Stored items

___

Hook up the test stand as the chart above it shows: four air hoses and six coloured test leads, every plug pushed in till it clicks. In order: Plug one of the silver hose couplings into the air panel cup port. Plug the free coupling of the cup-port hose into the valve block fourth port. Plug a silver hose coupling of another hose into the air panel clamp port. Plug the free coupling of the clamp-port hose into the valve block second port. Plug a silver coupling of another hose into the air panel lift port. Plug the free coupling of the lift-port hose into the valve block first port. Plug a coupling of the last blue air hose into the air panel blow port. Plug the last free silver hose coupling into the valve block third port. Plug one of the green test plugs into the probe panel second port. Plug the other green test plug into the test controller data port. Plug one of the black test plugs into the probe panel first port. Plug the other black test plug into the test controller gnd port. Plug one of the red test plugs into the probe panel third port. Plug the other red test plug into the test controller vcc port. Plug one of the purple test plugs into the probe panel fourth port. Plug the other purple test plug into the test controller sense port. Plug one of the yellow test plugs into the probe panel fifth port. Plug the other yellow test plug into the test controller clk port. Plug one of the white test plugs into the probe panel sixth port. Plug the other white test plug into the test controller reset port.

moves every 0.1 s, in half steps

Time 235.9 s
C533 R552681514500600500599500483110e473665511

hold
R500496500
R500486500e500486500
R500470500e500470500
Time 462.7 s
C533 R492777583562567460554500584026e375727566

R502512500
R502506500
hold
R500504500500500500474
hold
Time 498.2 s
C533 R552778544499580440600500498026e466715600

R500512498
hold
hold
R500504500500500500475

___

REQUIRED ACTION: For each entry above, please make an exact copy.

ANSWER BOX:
Hook up the test stand as the chart above it shows: four air hoses and six coloured test leads, every plug pushed in till it clicks. In order: Plug one of the silver hose couplings into the air panel cup port. Plug the free coupling of the cup-port hose into the valve block fourth port. Plug a silver hose coupling of another hose into the air panel clamp port. Plug the free coupling of the clamp-port hose into the valve block second port. Plug a silver coupling of another hose into the air panel lift port. Plug the free coupling of the lift-port hose into the valve block first port. Plug a coupling of the last blue air hose into the air panel blow port. Plug the last free silver hose coupling into the valve block third port. Plug one of the green test plugs into the probe panel second port. Plug the other green test plug into the test controller data port. Plug one of the black test plugs into the probe panel first port. Plug the other black test plug into the test controller gnd port. Plug one of the red test plugs into the probe panel third port. Plug the other red test plug into the test controller vcc port. Plug one of the purple test plugs into the probe panel fourth port. Plug the other purple test plug into the test controller sense port. Plug one of the yellow test plugs into the probe panel fifth port. Plug the other yellow test plug into the test controller clk port. Plug one of the white test plugs into the probe panel sixth port. Plug the other white test plug into the test controller reset port.

moves every 0.1 s, in half steps

Time 235.9 s
C533 R552681514500600500599500483110e473665511

hold
R500496500
R500486500e500486500
R500470500e500470500
Time 462.7 s
C533 R492777583562567460554500584026e375727566

R502512500
R502506500
hold
R500504500500500500474
hold
Time 498.2 s
C533 R552778544499580440600500498026e466715600

R500512498
hold
hold
R500504500500500500475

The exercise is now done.